Cet article a été publié dans le n° 369 de la revue Espace de libertés du mois de novembre 2008, p.32.
Deux ans après son ouvrage La RTBF est aussi la nôtre, Bernard Hennebert récidive avec un livre salutaire dans les perspectives démocratiques qu’il aborde mais au titre bien plus alarmiste : Il faut sauver la RTBF[1].
Un des points importants que Hennebert aborde est que la RTBF étant une chaine de service public, elle se doit de proposer une offre différente et non de courir derrière les chaînes du privé. Une des questions centrales est ici la publicité. Celle-ci, qu’il trouve déjà trop présente, est réclamée de manière ferme par les dirigeants de la RTBF afin d’augmenter leur recette, nécessité selon eux pour faire face à la concurrence. Mais Hennebert de s’interroger : « Emettons l’hypothèse qu’on découvrira alors que bien des budgets pour mener à bien ces objectifs spécifiques au service public sont souvent moins importants que ceux nécessités par l’acquisition ou à la production de coûteux programmes auxquels sont si sensibles les annonceurs »[2]. La publicité n’est pas la seule source de questionnement. Il en va de même de l’absence d’un réel agenda culturel, d’une émission d’éducation au média qui ne serait pas une vaste hypocrisie (soulignant au passage que Screen et Zoom arrière sont considérés par la RTBF comme relevant de cette catégorie), de la présence de la violence, de la signalétique…
« Bien entendu, les revendications ne doivent pas se limiter au cas de la RTBF. Les partis devraient être interpellés également, par exemple, sur le statut de RTL TVI, Club RTL et Plug TV qui tentent de faire croire qu’ils ont émigré au Grand-Duché du Luxembourg et qui nient que le droit de la Communauté française leur soit applicable, ce qui mène à plus de laxisme dans l’application des règles qui régissent la présence publicitaire, la diffusion d’images de violence gratuite, etc. »[3] Cependant, la RTBF étant un service public et devant renégocier son contrat de gestion, c’est sur cette dernière qu’il centre sa critique, insistant sur le rôle que les citoyens ont à jouer dans un débat qui concerne de manière plus large la démocratie : « Il n’y a pas que les distinctions entre réalité et fiction, ou direct et différé, qu’il importe de souligner, il reste beaucoup de pain sur la planche. Sans la pression des usagers, il est à craindre qu’on en restera là. Les prochains chapitres de ce livre vont tenter d’indiquer au lecteur comment il peut s’impliquer concrètement dans une évolution humaniste de notre paysage audiovisuel ».[4] Le livre de Bernard Hennebert a alors ce grand intérêt de décortiquer les différents moyens d’actions que chacun d’entre nous a pour intervenir et de ne pas en minimiser l’intérêt ni la portée car « Il n’est pas rare que certaines obligations ne commencent à être appliquées qu’à partir du moment où un usager découvre qu’elles ne sont pas encore prises en compte par le diffuseur et le signifie au CSA. Au plus des plaintes judicieuses et justifiées seront déposées, au plus la RTBF hésitera à ne pas appliquer telle ou telle règle sachant qu’une sanction pourrait constituer pour elle un manque à gagner financier. Il ne s’agit donc pas de jouer simplement au gendarme et au voleur, mais bien d’être solidaire d’un travail préventif pour que la RTBF soit davantage au service du public »[5].

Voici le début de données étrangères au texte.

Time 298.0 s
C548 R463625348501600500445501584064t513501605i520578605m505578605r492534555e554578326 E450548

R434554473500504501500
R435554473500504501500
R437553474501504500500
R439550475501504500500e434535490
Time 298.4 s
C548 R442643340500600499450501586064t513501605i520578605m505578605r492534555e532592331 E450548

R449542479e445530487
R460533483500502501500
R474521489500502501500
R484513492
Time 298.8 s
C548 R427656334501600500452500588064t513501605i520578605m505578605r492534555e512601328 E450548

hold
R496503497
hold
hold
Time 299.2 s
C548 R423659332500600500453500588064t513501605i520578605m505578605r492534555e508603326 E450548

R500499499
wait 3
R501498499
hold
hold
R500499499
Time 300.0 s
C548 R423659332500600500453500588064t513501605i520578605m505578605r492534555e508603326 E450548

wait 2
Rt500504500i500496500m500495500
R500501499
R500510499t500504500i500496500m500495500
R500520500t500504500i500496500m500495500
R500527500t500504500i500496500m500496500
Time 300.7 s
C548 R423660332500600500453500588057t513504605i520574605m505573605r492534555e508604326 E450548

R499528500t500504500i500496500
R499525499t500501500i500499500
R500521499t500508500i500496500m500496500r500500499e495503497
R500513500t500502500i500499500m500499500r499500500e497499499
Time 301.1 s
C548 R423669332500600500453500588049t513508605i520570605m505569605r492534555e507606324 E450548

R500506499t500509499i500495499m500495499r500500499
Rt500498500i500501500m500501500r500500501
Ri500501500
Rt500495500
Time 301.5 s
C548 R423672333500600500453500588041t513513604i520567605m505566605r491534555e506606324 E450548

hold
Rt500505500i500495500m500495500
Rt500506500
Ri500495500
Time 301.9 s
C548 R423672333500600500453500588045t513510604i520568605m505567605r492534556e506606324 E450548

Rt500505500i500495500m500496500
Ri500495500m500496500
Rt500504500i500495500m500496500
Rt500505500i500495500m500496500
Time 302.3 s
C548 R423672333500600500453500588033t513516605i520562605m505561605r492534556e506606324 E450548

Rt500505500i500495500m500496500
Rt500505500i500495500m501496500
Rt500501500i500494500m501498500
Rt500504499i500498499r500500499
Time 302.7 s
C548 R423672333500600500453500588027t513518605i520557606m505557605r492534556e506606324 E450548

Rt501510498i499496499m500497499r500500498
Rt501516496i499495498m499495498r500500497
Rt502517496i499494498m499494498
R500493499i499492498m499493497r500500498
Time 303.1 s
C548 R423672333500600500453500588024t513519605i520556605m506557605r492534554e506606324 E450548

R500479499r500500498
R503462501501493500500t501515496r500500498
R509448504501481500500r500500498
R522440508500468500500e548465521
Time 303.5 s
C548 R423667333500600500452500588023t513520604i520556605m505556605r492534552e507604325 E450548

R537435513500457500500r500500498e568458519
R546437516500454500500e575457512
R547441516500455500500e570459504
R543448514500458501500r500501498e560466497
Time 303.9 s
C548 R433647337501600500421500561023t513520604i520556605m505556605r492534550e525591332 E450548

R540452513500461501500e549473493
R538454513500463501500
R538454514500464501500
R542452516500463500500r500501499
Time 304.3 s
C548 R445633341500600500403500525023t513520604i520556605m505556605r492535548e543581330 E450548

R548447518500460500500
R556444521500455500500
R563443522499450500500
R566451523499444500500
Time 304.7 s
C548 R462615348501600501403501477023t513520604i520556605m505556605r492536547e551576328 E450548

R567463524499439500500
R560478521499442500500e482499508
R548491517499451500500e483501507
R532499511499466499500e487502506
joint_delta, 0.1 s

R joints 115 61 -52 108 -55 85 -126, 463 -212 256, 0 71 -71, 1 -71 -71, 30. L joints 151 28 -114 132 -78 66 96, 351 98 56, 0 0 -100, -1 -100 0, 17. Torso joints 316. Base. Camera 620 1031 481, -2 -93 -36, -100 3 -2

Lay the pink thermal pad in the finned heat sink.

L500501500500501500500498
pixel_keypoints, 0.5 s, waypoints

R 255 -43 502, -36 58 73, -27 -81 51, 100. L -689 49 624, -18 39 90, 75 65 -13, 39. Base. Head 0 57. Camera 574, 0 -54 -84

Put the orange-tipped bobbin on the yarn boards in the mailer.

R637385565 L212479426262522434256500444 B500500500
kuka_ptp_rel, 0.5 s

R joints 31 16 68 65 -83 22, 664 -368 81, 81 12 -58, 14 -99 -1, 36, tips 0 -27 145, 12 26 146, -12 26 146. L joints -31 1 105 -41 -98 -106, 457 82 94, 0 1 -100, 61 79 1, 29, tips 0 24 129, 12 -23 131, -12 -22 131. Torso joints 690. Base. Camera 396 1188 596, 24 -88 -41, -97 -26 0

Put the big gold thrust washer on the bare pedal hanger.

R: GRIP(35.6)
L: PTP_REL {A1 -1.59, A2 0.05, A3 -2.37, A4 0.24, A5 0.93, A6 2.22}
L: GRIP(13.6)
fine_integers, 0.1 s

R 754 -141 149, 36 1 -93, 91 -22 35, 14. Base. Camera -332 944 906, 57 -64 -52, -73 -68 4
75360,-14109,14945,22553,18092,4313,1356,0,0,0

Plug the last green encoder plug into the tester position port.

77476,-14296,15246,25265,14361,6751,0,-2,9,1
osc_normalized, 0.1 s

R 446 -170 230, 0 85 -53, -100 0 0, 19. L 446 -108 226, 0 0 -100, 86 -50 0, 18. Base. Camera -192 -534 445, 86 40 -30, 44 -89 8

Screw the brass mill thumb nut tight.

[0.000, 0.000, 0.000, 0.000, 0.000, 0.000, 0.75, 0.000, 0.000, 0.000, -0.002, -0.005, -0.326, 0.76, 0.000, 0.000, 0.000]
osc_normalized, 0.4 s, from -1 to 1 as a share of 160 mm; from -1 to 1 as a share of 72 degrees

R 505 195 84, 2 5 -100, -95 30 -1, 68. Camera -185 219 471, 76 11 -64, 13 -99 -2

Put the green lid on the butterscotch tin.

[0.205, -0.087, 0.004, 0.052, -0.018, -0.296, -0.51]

Service public, le terme a souvent été utilisé dans ce texte. C’est qu’il est une des composantes qui nous paraît indispensable au fonctionnement démocratique d’une société par les services qu’il offre à l’ensemble de la population. Or comme le dit fort justement Marc Moulin à la fin de sa préface, « La RTBF, comme presque tous les services publics, est victime d’une libéralisation mal comprise et mal conçue. Aujourd’hui, on aperçoit enfin comment l’argent fait main basse sur les dernières sources de richesses qui ne lui appartenait pas encore (postes, chemins de fer, énergie, eau, etc…). La privatisation des services publics fonctionne sur le mode du pillage. »[6].
C’est ce pillage que fort à propos Jacques Moden étudie en détail dans une brique qui deviendra, nous prenons les paris, une référence[7]. Il y retrace les trois vagues de privatisation qui ont marqué la Belgique, l’année 1991 apparaissant ici comme un tournant. Outre une description précise des mécanismes, montrant bien la cohérence entre une idéologie capitaliste triomphante, une construction européenne réalisée pour servir celle-ci et un politique dont l’imaginaire culturel est totalement acquis à la logique de marché, le livre comprend des bilans chiffrés des privatisations ainsi que des fiches morphologiques d’un grand nombre d’ « entreprise publique ».